Jollibee's acquisition of Chowking Food Corporation from its holding company, Antares Holdings, Inc., was completed in March 2000. Rufino L. dela Rosa, Jollibee's vice president, stated that the merger would cut down Chowking's supply, marketing and administrative expenses and maximize storage space, especially if new Chowking branches were built beside Jollibee's. Analysts predicted Jollibee, which was experiencing weak third-quarter results and stock performance, would also benefit financially.

Jollibee's chief financial officer of twelve years, dela Rosa was the one who successfully negotiated the stock swap with Kuan. Caktiong offered dela Rosa the role of Chowking's new CEO and president.
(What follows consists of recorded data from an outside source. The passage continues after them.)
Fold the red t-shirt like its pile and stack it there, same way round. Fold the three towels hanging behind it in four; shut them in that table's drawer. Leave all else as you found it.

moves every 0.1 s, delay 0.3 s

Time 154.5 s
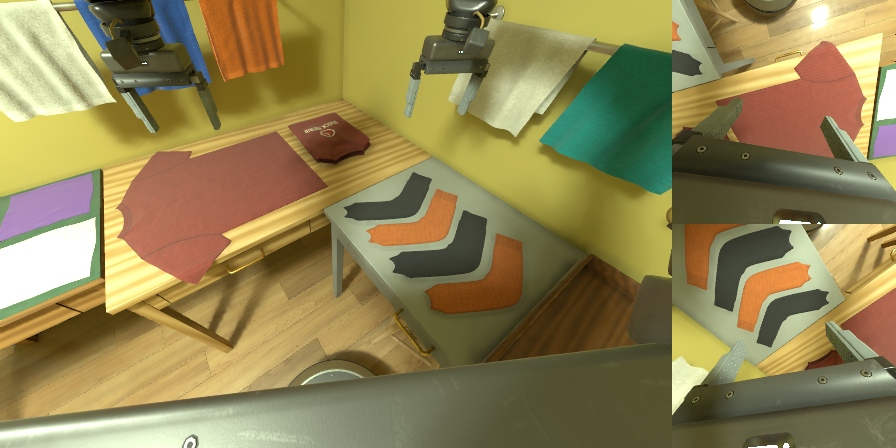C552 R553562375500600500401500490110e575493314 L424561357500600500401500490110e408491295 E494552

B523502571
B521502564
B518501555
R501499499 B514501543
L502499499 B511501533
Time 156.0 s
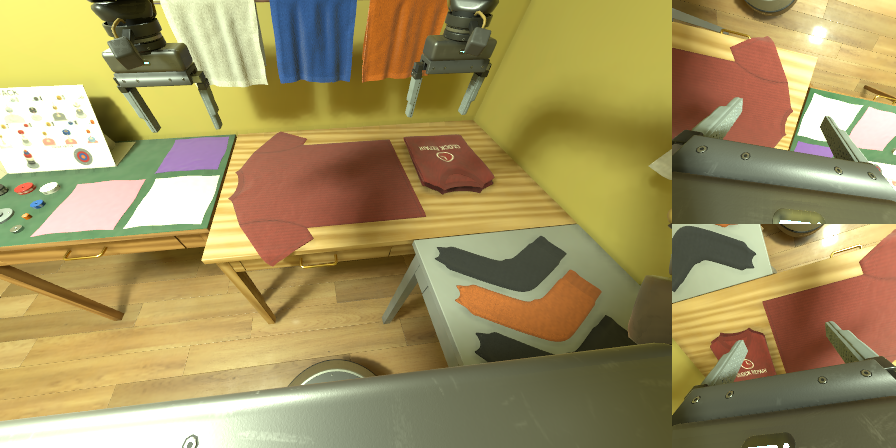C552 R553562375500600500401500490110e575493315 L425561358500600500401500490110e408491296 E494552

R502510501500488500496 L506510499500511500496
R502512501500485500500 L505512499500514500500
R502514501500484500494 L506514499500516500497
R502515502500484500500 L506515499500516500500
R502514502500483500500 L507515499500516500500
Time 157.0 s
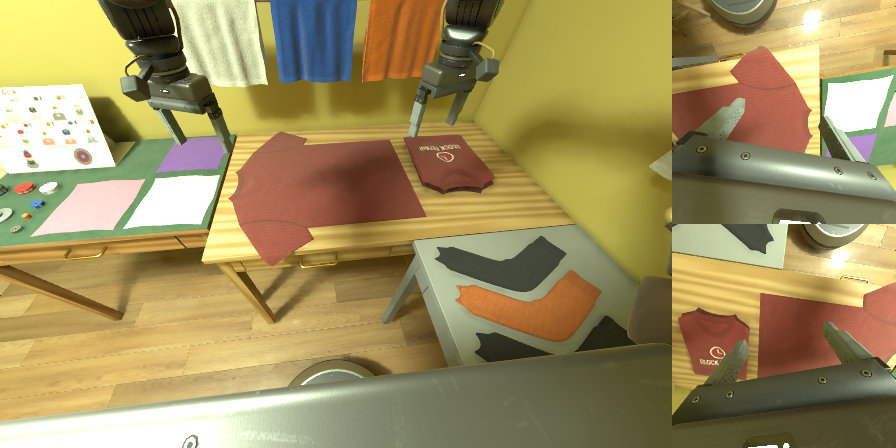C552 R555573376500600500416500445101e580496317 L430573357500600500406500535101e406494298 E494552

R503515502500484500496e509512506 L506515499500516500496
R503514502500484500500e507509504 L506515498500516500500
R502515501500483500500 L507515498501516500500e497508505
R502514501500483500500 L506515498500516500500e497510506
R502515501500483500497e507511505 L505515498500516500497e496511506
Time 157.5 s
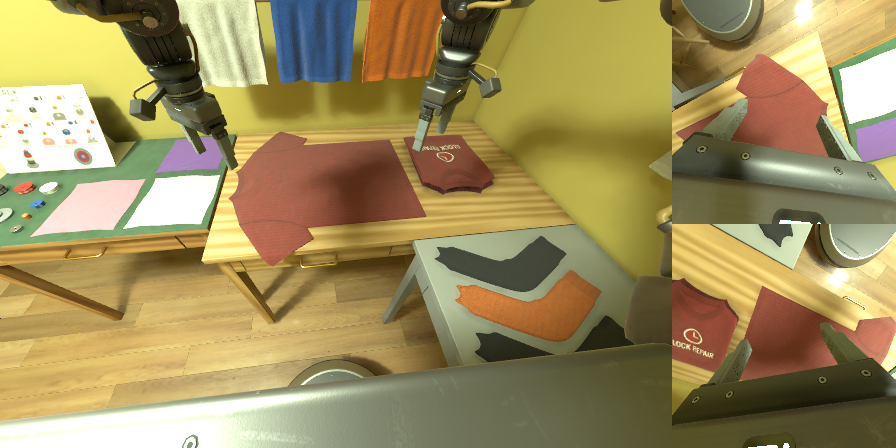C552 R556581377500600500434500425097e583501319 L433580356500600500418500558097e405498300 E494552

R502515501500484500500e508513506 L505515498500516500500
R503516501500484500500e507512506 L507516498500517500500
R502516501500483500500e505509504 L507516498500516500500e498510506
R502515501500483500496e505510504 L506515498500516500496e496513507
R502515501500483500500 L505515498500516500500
Having run two businesses of his own, he accepted the offer. In 2000, Chowking's revenue rose to ₱2.4 billion from 1999's ₱2.08 billion.

To simplify its corporate structure, Jollibee merged Chowking with fellow subsidiaries Greenwich Pizza and Baker Fresh Foods Philippines in 2006 and renamed it Fresh N' Famous Foods Inc. By then, Chowking had 342 stores in the Philippines.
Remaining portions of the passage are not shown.